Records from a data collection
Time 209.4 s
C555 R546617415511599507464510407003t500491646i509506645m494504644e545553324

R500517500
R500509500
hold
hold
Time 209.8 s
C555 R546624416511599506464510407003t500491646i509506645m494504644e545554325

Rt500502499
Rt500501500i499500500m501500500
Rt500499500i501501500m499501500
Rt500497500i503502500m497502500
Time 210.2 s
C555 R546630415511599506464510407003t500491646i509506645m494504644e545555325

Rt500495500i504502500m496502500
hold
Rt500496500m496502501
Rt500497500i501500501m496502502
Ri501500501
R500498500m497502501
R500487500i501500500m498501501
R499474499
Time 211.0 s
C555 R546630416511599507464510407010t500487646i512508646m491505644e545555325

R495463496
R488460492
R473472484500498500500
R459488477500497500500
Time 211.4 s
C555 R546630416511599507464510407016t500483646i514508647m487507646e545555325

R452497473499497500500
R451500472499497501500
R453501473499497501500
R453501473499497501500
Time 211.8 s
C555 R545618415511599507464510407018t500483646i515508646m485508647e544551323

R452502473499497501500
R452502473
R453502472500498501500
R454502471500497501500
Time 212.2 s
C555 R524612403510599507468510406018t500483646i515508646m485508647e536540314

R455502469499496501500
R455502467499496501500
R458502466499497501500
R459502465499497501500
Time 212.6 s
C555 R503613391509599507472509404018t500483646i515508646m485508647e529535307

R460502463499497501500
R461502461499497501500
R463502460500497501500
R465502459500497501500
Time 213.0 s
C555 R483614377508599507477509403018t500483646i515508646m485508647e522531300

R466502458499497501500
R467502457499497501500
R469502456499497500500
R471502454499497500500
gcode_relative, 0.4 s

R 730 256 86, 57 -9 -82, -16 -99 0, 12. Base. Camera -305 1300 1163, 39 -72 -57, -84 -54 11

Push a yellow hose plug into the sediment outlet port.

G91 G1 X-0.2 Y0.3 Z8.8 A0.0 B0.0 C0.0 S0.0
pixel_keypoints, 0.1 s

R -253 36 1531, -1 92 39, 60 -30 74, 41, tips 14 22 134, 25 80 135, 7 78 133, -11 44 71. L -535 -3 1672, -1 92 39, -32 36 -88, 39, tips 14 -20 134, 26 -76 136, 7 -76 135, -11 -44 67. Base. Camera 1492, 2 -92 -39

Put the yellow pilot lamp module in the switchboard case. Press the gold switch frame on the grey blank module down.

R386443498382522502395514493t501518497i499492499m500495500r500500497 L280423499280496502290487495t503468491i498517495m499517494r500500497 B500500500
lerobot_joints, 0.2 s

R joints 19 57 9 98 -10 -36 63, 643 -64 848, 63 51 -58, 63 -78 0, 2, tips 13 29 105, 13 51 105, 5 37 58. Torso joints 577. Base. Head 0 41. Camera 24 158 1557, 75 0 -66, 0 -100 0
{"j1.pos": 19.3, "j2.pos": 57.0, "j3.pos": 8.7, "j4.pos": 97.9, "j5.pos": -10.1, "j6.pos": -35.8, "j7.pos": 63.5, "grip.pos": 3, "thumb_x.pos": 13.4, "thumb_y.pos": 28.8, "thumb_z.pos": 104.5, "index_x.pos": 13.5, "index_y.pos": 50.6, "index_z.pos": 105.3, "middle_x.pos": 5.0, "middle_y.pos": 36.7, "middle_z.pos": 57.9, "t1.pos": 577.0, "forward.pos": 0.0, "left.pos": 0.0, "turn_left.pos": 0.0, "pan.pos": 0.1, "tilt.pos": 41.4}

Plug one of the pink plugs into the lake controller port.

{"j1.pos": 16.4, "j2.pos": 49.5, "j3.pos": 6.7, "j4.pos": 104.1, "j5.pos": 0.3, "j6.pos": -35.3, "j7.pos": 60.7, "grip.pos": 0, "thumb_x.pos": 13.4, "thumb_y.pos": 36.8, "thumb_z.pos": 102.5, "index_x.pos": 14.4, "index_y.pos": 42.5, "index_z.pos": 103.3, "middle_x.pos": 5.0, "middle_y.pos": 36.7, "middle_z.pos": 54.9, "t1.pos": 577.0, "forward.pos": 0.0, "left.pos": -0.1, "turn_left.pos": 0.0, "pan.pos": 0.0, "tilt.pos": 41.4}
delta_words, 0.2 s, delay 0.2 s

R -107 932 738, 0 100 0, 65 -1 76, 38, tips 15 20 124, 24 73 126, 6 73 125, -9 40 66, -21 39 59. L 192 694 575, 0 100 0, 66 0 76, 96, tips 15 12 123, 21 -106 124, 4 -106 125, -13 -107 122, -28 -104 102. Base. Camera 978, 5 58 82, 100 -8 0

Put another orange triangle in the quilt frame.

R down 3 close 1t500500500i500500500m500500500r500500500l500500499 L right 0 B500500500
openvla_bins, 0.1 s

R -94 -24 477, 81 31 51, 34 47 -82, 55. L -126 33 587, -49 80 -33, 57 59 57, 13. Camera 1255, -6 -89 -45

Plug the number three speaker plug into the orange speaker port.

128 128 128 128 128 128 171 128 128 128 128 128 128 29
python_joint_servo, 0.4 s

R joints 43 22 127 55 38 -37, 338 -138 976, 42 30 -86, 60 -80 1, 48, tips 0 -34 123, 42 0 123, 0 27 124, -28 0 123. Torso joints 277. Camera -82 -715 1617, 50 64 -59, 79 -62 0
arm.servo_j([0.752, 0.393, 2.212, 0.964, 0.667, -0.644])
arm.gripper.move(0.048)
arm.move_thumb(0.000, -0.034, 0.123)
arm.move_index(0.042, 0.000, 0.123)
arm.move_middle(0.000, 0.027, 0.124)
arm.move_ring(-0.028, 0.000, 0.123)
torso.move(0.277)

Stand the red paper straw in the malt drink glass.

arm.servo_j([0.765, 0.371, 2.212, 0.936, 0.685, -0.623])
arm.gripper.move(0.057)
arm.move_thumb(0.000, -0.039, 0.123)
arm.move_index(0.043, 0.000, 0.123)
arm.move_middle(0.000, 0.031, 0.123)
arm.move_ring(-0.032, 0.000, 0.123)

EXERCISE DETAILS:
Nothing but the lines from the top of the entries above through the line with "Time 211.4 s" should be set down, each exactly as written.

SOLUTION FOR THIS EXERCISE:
Time 209.4 s
C555 R546617415511599507464510407003t500491646i509506645m494504644e545553324

R500517500
R500509500
hold
hold
Time 209.8 s
C555 R546624416511599506464510407003t500491646i509506645m494504644e545554325

Rt500502499
Rt500501500i499500500m501500500
Rt500499500i501501500m499501500
Rt500497500i503502500m497502500
Time 210.2 s
C555 R546630415511599506464510407003t500491646i509506645m494504644e545555325

Rt500495500i504502500m496502500
hold
Rt500496500m496502501
Rt500497500i501500501m496502502
Ri501500501
R500498500m497502501
R500487500i501500500m498501501
R499474499
Time 211.0 s
C555 R546630416511599507464510407010t500487646i512508646m491505644e545555325

R495463496
R488460492
R473472484500498500500
R459488477500497500500
Time 211.4 s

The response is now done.